Chabot records the process and cause of a death by stopping eating and drinking, which occurs by dehydration or an intervening complication. After a period of time, the individual will experience a general weakness which ‘resembles the last phase of a fatal illness but without the symptoms of pain or breathing difficulties’. After about a week without fluid intake, the kidneys stop producing urine and thus the metabolic waste products are not removed from the blood. This usually leads to drowsiness and then ultimately ‘the heart can no longer beat regularly and the person will die while asleep from a cardiac arrest’. 46 For individuals who were not in the terminal stage of an illness and stopped eating and drinking at the same time, death occurred after 7–15 days in 70% of the cases Chabot examined. In 20% of the cases, the individuals died after 16–30 days. Although death took longer to occur for these individuals (because they had stopped eating first and then gradually stopped drinking), it seemed to be a less harsh process. 47 In the remaining cases (just over 10%), death occurred over a longer period – after 31 days or more. This was because these individuals took longer to restrict their fluid intake. 48 Chabot's findings appear to tally with those of other researchers who have studied the length of the dying process where an individual stops eating and drinking concurrently. 49
The dying process in cases of stopping eating and drinking is thus a lengthy one and it is necessary to have some knowledge of the palliative care required to enable a death via this means to be ‘good’. Chabot emphasizes that ‘the day-to-day care by relatives and nursing staff is indispensable during the process’, and ‘[a] good or bad death depends to a large extent on the quality of the care offered by well prepared and informed relatives, by nurses and by GPs who have been trained in palliative care’. 50 Palliative care (such as analgesics or antipsychotics) might be required to alleviate symptoms such as anxiety, pain or confusion. 51 Thus, in order to be successful, this method of dying clearly requires assistance from others and, importantly, it is likely that at least some of this will need to be provided by a health-care professional. While, therefore, individuals who avail themselves of this option will not need to convince a medical professional that they satisfy any particular criteria relating to suffering, they will still be reliant on health care in order for the dying process to be tolerable.

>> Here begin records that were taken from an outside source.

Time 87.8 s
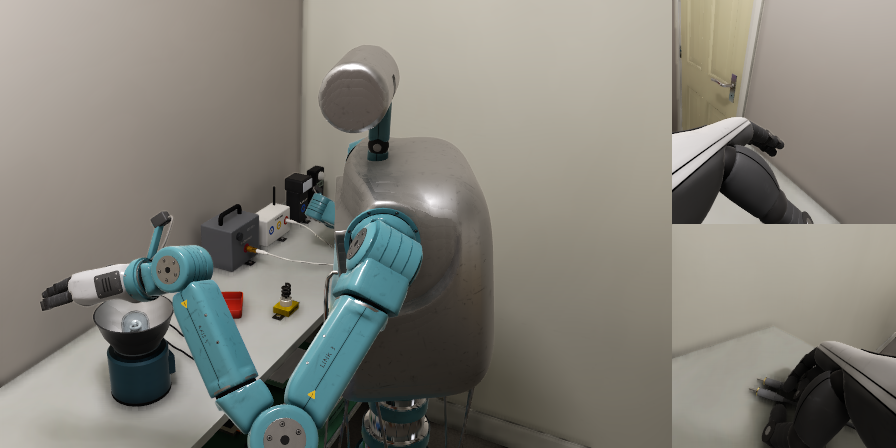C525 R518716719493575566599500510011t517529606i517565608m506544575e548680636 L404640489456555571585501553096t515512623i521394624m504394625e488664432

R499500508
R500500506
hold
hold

A common perception exists that a death by stopping eating and drinking will be an unpleasant one: ‘Many people think that stopping eating and drinking to hasten death will cause a great deal of suffering. However research… has shown that this does not necessarily have to be the case if the mouth care and any necessary pain management are administered effectively’. 52 Good mouth care is necessary to keep one of the harshest symptoms at bay (the feeling of thirst) and to prevent fungal infections. 53 According to Chabot's research, 74% of relatives and others involved in the cases he examined considered the individual's death to have been a dignified one. 54 However, he also notes that there is a need for Dutch general practitioners (GPs) to receive more training in the ‘terminal care’ that is required to better ensure that the individual's experience of the dying process is ‘as favourable as possible’. 55
At certain times during the last decade, dying by stopping eating and drinking was a prominent feature within the Dutch public debate on assisted dying. Pool reports that it attracted significant media attention between 1996 and 1998. Initially, according to Pool, it was a paper written by Chabot 56 in which he coined the phrase vertsterven to refer to a self-appointed death by stopping eating and drinking that generated interest. Although Chabot suggested that stopping eating and drinking offered individuals a method of controlling their deaths, the issue became controversial because ‘[m]any interpreted versterven as a transitive verb, i.e. a kind of killing’. 57 Consequently, the spectre of non-voluntary death raised its head, with relatives reporting that family members had been left to die via dehydration in nursing homes. While the controversy subsequently died down, it may be difficult now for stopping eating and drinking to receive a ‘good press’ in the Netherlands because of the negative connotations attached to the phenomenon during the time that it was in the media spotlight.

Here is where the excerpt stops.